The Charity Commission has defended comments its chief executive gave to a national newspaper at the weekend on senior pay after some sector leaders voiced criticism on social media.
On Saturday evening, the Telegraph published an analysis of the regulator’s data, which showed that the number of employees in the sector earning more than £400,000 had risen from 27 in 2019 to 44 in 2024.
It also showed that the number of charities paying such wages had increased from 14 to 19 in that time.
Commenting on the findings, commission CEO David Holdsworth told the Telegraph: “Large and complex charities must attract talented people to run them, but the public rightly expects the demands of executive jobs in charities to be balanced with the selflessness that underpins what it means to be charitable. So do we.

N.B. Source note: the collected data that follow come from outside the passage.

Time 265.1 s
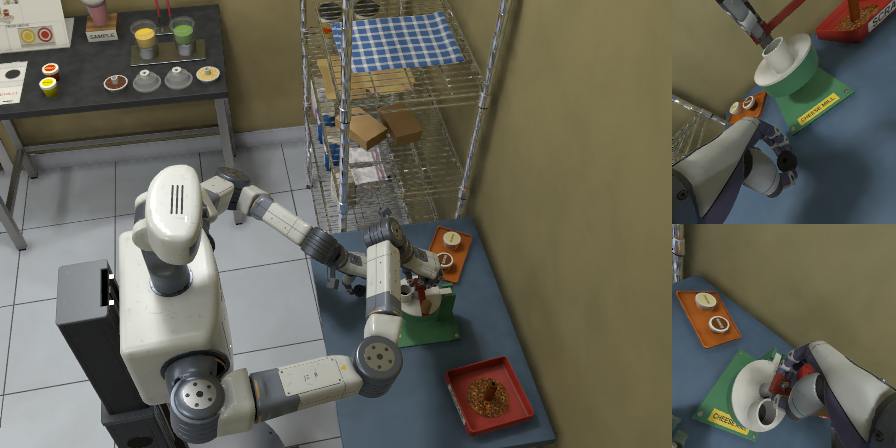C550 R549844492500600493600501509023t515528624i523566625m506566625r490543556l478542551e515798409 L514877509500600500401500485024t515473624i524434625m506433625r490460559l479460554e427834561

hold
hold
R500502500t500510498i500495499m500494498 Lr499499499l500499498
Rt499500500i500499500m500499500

“Careful decisions about pay foster public trust and confidence in the sector as well as best serve the charity’s beneficiaries now and into the future.

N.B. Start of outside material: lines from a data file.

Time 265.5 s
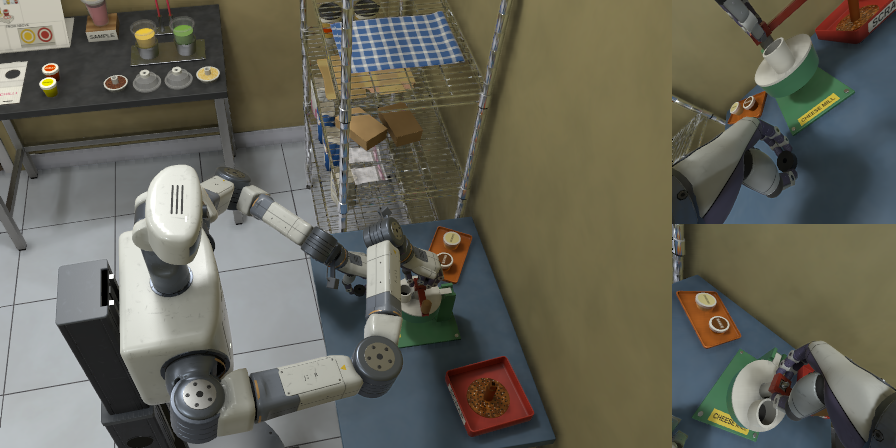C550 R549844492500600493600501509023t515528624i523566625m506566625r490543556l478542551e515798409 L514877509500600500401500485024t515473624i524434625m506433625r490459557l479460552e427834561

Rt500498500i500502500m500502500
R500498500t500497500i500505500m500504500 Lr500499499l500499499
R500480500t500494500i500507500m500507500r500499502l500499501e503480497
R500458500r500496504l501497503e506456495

“Trustees are legally bound to make prudent decisions on all charity spending, including pay, and if this line is crossed, we will take action.

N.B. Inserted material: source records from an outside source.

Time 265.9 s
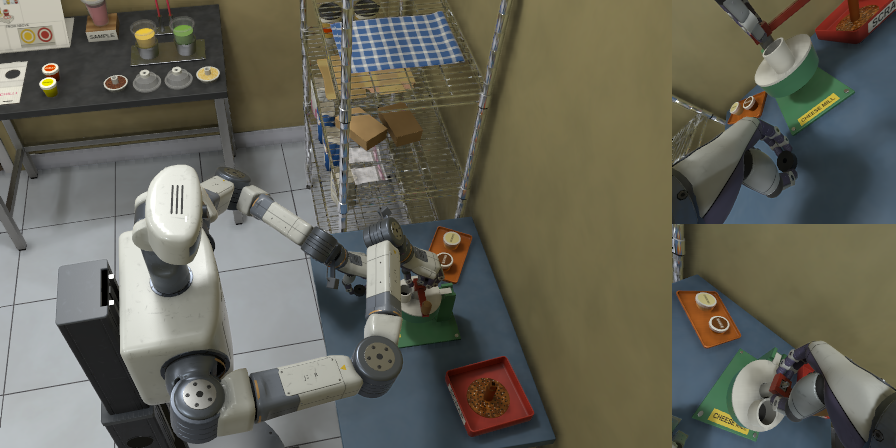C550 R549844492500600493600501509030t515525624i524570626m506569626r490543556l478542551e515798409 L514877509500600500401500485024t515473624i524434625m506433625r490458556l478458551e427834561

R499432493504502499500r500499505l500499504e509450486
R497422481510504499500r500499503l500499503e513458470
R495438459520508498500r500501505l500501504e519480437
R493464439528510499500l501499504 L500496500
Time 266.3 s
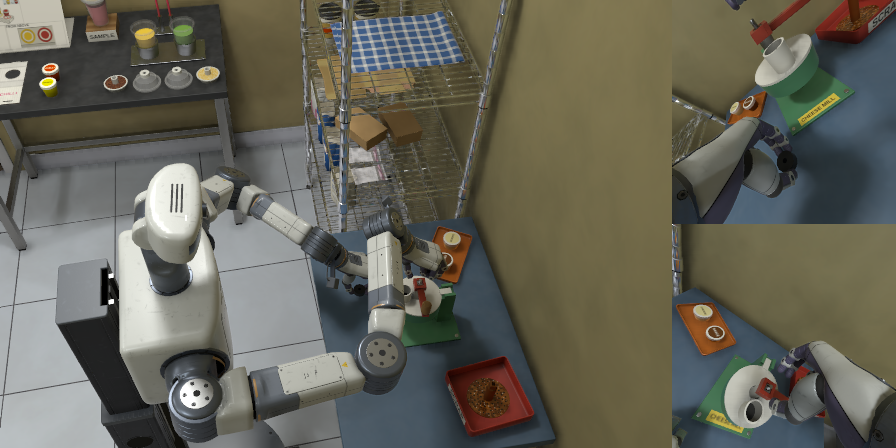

“In a sector that contributes almost £100bn to our country, less than 5% of charities pay anyone a salary above £60,000. Many charities run only on volunteers.”
Holdsworth added that the commission had introduced greater transparency on every charity’s entry on the public register “to increase public accountability”.
It also shared figures with the Telegraph that registered charities spend £20bn more today on charitable activity than they did in 2018, a 30% increase, “reflecting increased demand for often-vital services and support”.
‘Disrespectful’
Writing on social media, Morecambe Bay Partnership CEO Sarah Mason said: “This is utterly tone deaf and shows literally no understanding of the motivations of charity CEOs. And it’s disrespectful in my view too.”
She added: “Do the commission not realise that unlike business CEOs/directors we worry about our beneficiaries, if we’re making a positive impact on communities, and whether our existing and potential funders respect us and like what we do enough to support us.
“We do this on top of worrying about the regular business stuff like the bottom line, staff welfare, jobs, marketing, complex finances, external comms, partnership working, legislation, governance and income generation.”
Also commenting, former Vision North Somerset CEO Lauren Williams said: “Selflessness is privilege, harking back to the days when charity staff were women supported by their husbands or men with access to private wealth.
“Paying fairly enables charities to have more diverse staff, including those who actually need the money.”
In response to the criticism, a commission spokesperson said: “Our statement provided to a national newspaper in response to their analysis of pay data, including the number of charity staff earning more than £400,000 a year, reflects the commission’s long-standing position on the subject.
They added: “Views on pay in charities vary, but we are clear that prudence, transparency and accountability in charities are non-negotiable – the law requires this of trustees, and so does the public.”
Taking action
The commission confirmed to Civil Society that it is not taking any regulatory action over the 19 charities named by the Telegraph as paying staff over £400,000.
On its criteria for intervening over pay, the commission has repeatedly said it is “not a pay regulator” but expects charities to undertake benchmarking exercises to set appropriate salaries for senior positions, using its guidance about decision-making.
It does not set a cap on salaries or a maximum proportion of income that charities should spend on senior staff pay.
The commission has intervened over staff pay previously, issuing formal advice to the trustees of MSI Reproductive Choices in 2019 after the charity awarded a 100% bonus to its CEO on top of his £217,250 basic salary.
However, last year the charity’s trustees awarded their CEO a £239,000 bonus and the commission said it had “not seen any evidence” that they were not acting upon the 2019 advice.
Meanwhile, membership body ACEVO said in a statement that, overall, charity CEO pay had “remained stagnant” over the last decade at around £60,000.
“At ACEVO we believe that professionalism does not conflict with the values that lie at the heart of charities and other civil society organisations.
“We see good management, good staff and good values as mutually reinforcing and recommend that trustees follow the five principles of transparency, proportionality, performance, recruitment and retention, and process when agreeing executive pay.”